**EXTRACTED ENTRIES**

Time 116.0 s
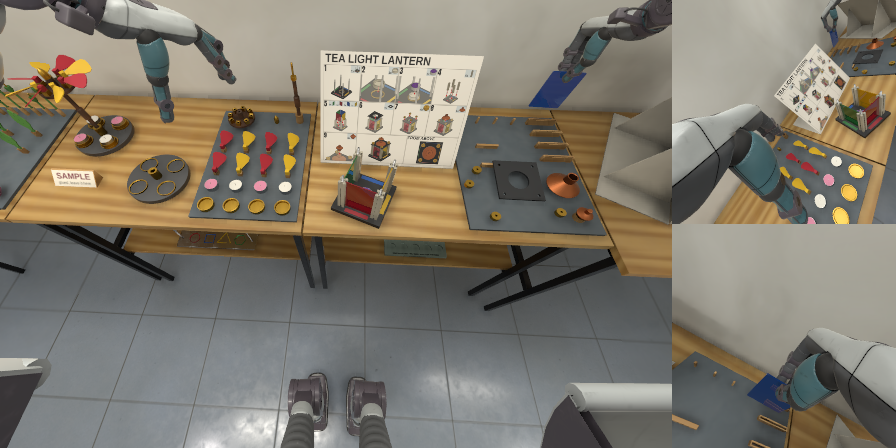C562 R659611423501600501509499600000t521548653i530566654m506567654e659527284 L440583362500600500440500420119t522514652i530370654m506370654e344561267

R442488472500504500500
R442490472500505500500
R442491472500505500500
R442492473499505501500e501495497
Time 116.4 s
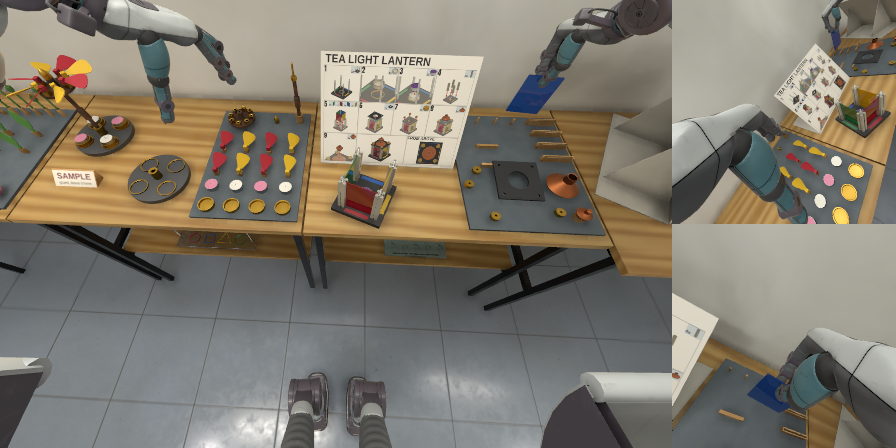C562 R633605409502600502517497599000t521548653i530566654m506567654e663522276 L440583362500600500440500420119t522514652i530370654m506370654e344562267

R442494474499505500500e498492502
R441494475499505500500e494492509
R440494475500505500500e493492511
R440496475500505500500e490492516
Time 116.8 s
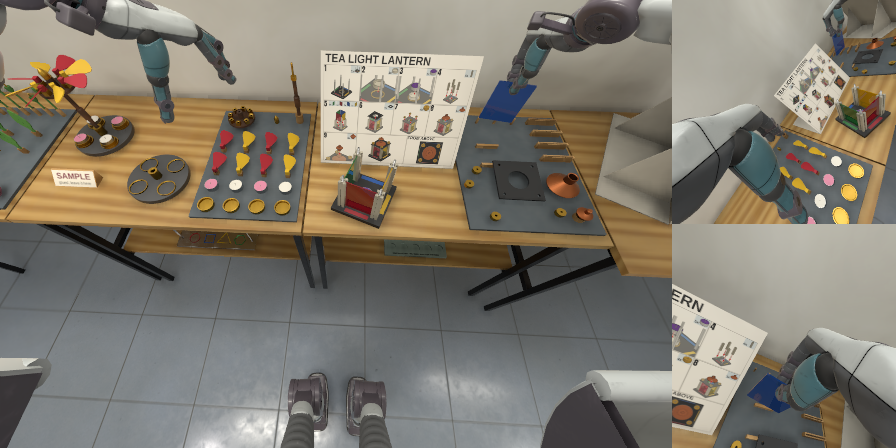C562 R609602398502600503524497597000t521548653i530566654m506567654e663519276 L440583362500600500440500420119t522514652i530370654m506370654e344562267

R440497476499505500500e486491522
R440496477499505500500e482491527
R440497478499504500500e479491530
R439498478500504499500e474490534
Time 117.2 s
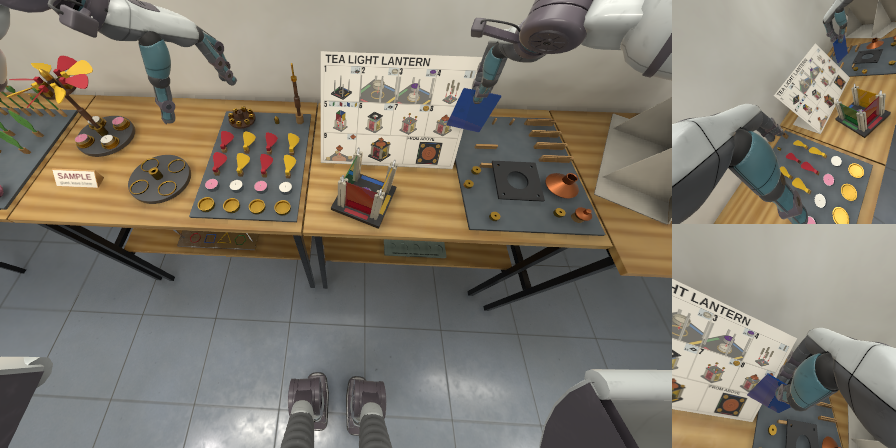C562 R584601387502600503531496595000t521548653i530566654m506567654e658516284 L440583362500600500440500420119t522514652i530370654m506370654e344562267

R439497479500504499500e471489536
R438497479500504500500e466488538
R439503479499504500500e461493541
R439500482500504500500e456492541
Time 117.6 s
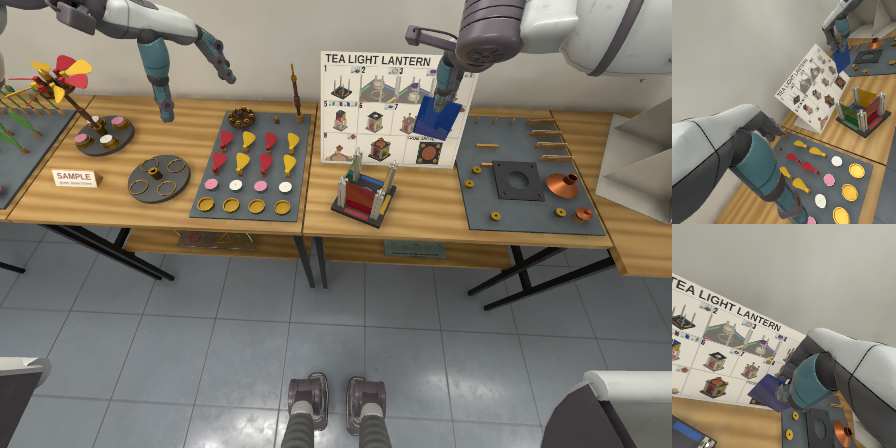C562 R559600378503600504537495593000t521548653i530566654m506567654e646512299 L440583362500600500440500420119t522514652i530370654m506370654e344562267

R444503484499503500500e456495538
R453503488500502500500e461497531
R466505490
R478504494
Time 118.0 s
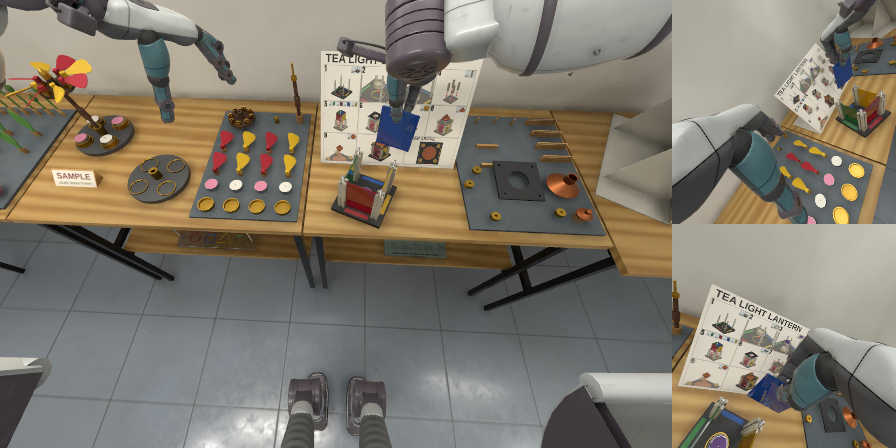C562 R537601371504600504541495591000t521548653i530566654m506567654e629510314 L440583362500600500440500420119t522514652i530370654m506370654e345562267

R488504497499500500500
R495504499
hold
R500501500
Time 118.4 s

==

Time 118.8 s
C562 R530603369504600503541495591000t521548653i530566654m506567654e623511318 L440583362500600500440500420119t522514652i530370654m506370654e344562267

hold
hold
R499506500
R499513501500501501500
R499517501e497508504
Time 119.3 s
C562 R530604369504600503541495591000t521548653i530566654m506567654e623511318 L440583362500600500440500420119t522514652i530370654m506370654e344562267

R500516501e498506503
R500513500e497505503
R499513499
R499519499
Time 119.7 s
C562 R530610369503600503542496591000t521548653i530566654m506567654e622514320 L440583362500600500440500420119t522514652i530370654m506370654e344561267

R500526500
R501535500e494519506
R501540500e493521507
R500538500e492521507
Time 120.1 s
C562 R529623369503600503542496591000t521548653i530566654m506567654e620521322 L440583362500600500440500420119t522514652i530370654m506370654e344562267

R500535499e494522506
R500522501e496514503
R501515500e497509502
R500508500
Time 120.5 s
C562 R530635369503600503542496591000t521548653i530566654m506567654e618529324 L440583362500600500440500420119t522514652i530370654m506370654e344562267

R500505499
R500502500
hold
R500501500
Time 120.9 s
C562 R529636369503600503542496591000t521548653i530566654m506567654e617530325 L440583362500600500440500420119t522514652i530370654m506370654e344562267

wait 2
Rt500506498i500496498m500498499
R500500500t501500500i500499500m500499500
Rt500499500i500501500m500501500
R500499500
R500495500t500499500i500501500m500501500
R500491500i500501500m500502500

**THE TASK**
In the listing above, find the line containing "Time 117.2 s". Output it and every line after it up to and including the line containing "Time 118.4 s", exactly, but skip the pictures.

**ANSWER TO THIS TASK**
Time 117.2 s
C562 R584601387502600503531496595000t521548653i530566654m506567654e658516284 L440583362500600500440500420119t522514652i530370654m506370654e344562267

R439497479500504499500e471489536
R438497479500504500500e466488538
R439503479499504500500e461493541
R439500482500504500500e456492541
Time 117.6 s
C562 R559600378503600504537495593000t521548653i530566654m506567654e646512299 L440583362500600500440500420119t522514652i530370654m506370654e344562267

R444503484499503500500e456495538
R453503488500502500500e461497531
R466505490
R478504494
Time 118.0 s
C562 R537601371504600504541495591000t521548653i530566654m506567654e629510314 L440583362500600500440500420119t522514652i530370654m506370654e345562267

R488504497499500500500
R495504499
hold
R500501500
Time 118.4 s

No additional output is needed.